Downloading the source code¶
Source code is available at https://github.com/ubc-library-rc/dataverse_utils. Working on the assumption that git
is installed, you can download the whole works with:
git clone https://github.com/ubc-library-rc/dataverse_utils
If you have mkdocs installed, you can view the documentation in a web browser by running mkdocs from the top level directory of the downloaded source files by running mkdocs serve
.
The components¶
Console utilities¶
There are nine (9) console utilities currently available.
-
dv_del: Bulk (unpublished) file deletion utility
-
dv_ldc_uploader: A utility which scrapes Linguistic Data Consortium metadata from their website, converts it to Dataverse JSON and uploads it, with the possibility of including local files. As of early 2023, there is an issue which requires attaching a manually downloaded certificate chain. Don’t worry, that’s not as hard as it sounds.
-
dv_list_files: Lists all the files in a dataverse record, potentially including all versions and draft versions.
-
dv_manifest_gen: Creates a simple tab-separated value format file which can be edited and then used to upload files as well as file-level metadata. Normally files will be edited after creation, usually in a spreadsheet like Excel.
-
dv_pg_facet_date: A server-based tool which updates the publication date facet and performs a study reindex.
-
dv_record_copy: Copies an existing Dataverse study metadata record to a target collection, or replace a currently existing record.
-
dv_release: A bulk release utility. Either releases all the unreleased studies in a Dataverse or individually if persistent identifiers are available.
-
dv_replace_licence: Replaces the licence associated with a PID with text from a Markdown file. Also available as dv_replace_license for those using American English.
-
dv_upload_tsv: Takes a tsv file in the format from dv_manifest_gen.py and does all the uploading and metadata entry.

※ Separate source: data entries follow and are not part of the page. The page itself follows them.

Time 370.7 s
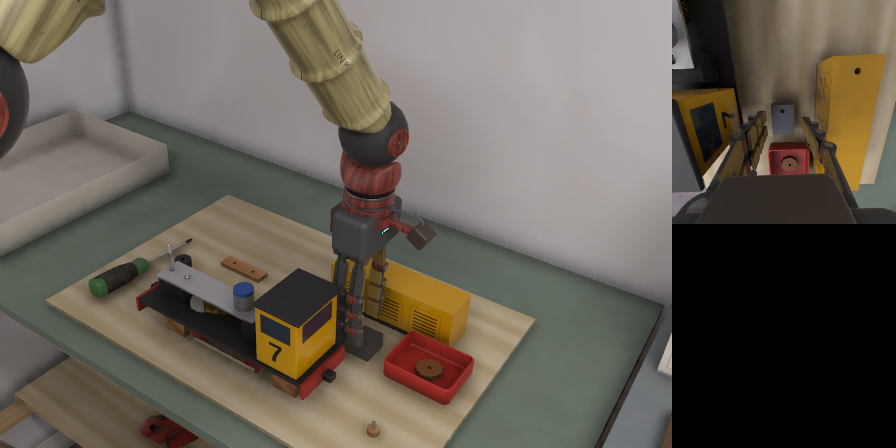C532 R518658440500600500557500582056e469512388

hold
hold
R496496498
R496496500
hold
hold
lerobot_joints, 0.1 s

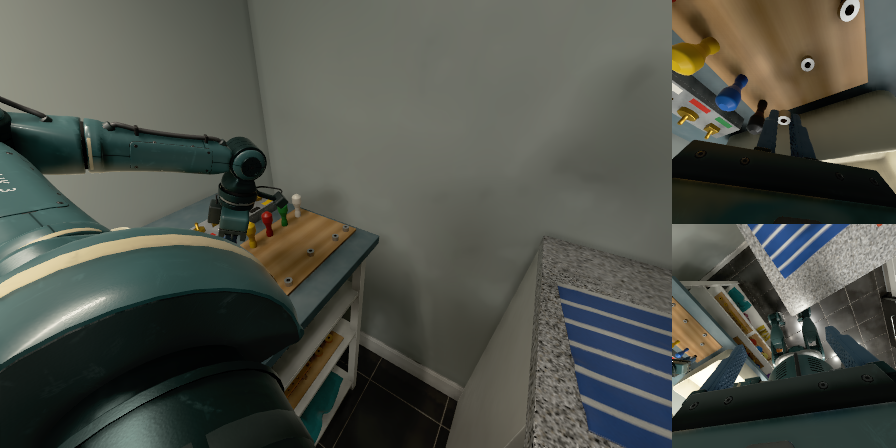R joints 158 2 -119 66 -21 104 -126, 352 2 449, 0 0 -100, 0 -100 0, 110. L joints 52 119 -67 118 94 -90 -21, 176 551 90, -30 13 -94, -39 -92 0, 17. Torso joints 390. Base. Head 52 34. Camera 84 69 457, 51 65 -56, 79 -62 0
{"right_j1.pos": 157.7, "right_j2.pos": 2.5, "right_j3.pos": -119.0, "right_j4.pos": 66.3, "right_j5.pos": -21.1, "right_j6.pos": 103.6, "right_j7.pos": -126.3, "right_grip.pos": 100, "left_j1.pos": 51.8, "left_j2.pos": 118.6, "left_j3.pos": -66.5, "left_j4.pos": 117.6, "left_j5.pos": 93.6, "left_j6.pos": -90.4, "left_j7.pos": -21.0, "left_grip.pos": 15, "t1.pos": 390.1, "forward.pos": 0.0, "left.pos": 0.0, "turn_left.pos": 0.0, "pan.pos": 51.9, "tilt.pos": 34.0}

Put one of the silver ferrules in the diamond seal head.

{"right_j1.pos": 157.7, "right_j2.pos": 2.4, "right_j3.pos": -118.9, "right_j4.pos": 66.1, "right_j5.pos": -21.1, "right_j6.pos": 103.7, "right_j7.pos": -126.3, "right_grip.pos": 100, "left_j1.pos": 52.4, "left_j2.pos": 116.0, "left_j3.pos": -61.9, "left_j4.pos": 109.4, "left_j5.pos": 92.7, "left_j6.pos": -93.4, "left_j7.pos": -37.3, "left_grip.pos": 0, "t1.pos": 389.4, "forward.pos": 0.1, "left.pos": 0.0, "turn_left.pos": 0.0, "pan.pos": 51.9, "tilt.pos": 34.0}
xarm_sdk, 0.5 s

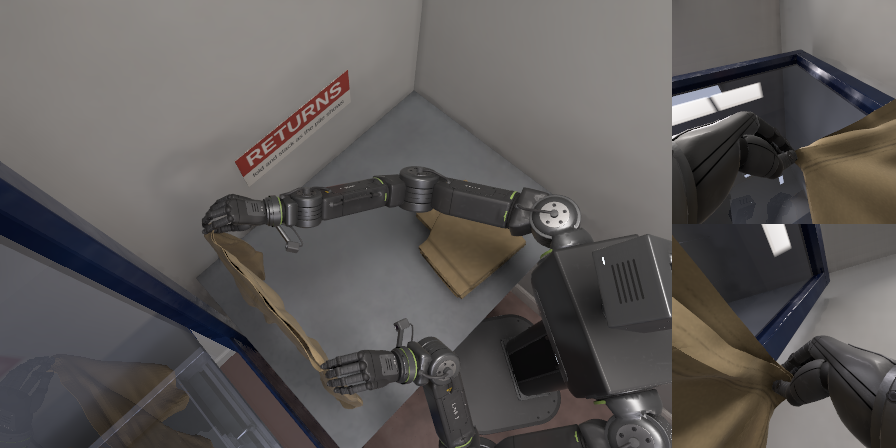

More information about these can be found on the console utilities page.
Python package: dataverse_utils¶
If you want to use the Python package directly, you should install with pip
instead of pipx
although, to be fair, you don’t have to. It will just make your life much easier. If you have no interest in using dataverse_utils
code in your own code, you can safely ignore this section.
The package contains a variety of utility functions which, for the most part, allow uploads of files and associated metadata without having to touch the Dataverse GUI or to have complex JSON attached.
For example, the upload_file
requires no JSON attachments:
dataverse_utils.upload_file('/path/to/file.ext',
dv='https://targetdataverse.invalid'
descr='A file description',
tags=['Data', 'Example', 'Spam'],
dirlabel=['path/to/spam'],
mimetype='application/geo+json')
Consult the API reference for full details.
ldc¶
The ldc
component represents the Linguistic Data Consortium or LDC. The ldc module is designed to harvest LDC metadata from its catalogue, convert it to Dataverse JSON, then upload it to a Dataverse installation. Once the study has been created, the general dataverse_utils
module can handle the file uploading.
The ldc
module requires the dryad2dataverse package.
Because of this, it requires a tiny bit more effort, because LDC material doesn’t have the required metadata. Here’s snippet that shows how it works.
import dataverse_utils.ldc as ldc
ldc.ds.constants.DV_CONTACT_EMAIL='iamcontact@test.invalid'
ldc.ds.constants.DV_CONTACT_NAME='Generic Support Email'
KEY = 'IAM-YOUR-DVERSE-APIKEY'
stud = 'LDC2021T02' #LDC study number
a = ldc.Ldc(stud)
a.fetch_record()
#Data goes into the 'ldc' dataverse
info = a.upload_metadata(url='https://dataverse.invalid',
key=KEY,
dv='ldc')
hdl = info['data']['persistentId']
with open('/Users/you/tmp/testme.tsv') as fil:
du.upload_from_tsv(fil, hdl=hdl,dv='https://dataverse.invalid',
apikey=KEY)
Note that one method uses key
and the other apikey
. This is what is known as ad hoc.
More information is available at the API reference.